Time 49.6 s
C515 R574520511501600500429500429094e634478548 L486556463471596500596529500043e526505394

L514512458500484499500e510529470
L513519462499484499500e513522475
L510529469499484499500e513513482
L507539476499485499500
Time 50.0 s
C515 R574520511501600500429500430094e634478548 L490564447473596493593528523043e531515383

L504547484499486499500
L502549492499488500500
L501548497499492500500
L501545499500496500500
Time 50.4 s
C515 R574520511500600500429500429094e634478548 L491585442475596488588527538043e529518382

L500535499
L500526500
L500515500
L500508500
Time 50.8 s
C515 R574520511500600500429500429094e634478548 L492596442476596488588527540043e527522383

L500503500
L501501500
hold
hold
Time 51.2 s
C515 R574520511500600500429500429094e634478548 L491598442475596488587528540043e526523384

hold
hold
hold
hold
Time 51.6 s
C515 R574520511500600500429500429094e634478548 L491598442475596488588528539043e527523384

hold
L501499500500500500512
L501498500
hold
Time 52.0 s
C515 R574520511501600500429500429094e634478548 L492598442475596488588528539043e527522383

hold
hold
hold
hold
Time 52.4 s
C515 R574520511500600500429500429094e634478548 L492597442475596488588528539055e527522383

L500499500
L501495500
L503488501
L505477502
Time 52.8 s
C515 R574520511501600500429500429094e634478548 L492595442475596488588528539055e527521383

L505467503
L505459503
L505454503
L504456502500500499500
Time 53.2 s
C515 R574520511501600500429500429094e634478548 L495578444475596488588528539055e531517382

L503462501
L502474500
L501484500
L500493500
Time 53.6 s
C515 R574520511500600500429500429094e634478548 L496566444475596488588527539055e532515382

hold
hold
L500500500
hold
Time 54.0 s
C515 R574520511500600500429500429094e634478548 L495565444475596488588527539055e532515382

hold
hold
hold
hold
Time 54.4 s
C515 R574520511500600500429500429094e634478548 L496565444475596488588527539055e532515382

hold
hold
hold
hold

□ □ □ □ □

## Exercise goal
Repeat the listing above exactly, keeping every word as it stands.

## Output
Time 49.6 s
C515 R574520511501600500429500429094e634478548 L486556463471596500596529500043e526505394

L514512458500484499500e510529470
L513519462499484499500e513522475
L510529469499484499500e513513482
L507539476499485499500
Time 50.0 s
C515 R574520511501600500429500430094e634478548 L490564447473596493593528523043e531515383

L504547484499486499500
L502549492499488500500
L501548497499492500500
L501545499500496500500
Time 50.4 s
C515 R574520511500600500429500429094e634478548 L491585442475596488588527538043e529518382

L500535499
L500526500
L500515500
L500508500
Time 50.8 s
C515 R574520511500600500429500429094e634478548 L492596442476596488588527540043e527522383

L500503500
L501501500
hold
hold
Time 51.2 s
C515 R574520511500600500429500429094e634478548 L491598442475596488587528540043e526523384

hold
hold
hold
hold
Time 51.6 s
C515 R574520511500600500429500429094e634478548 L491598442475596488588528539043e527523384

hold
L501499500500500500512
L501498500
hold
Time 52.0 s
C515 R574520511501600500429500429094e634478548 L492598442475596488588528539043e527522383

hold
hold
hold
hold
Time 52.4 s
C515 R574520511500600500429500429094e634478548 L492597442475596488588528539055e527522383

L500499500
L501495500
L503488501
L505477502
Time 52.8 s
C515 R574520511501600500429500429094e634478548 L492595442475596488588528539055e527521383

L505467503
L505459503
L505454503
L504456502500500499500
Time 53.2 s
C515 R574520511501600500429500429094e634478548 L495578444475596488588528539055e531517382

L503462501
L502474500
L501484500
L500493500
Time 53.6 s
C515 R574520511500600500429500429094e634478548 L496566444475596488588527539055e532515382

hold
hold
L500500500
hold
Time 54.0 s
C515 R574520511500600500429500429094e634478548 L495565444475596488588527539055e532515382

hold
hold
hold
hold
Time 54.4 s
C515 R574520511500600500429500429094e634478548 L496565444475596488588527539055e532515382

hold
hold
hold
hold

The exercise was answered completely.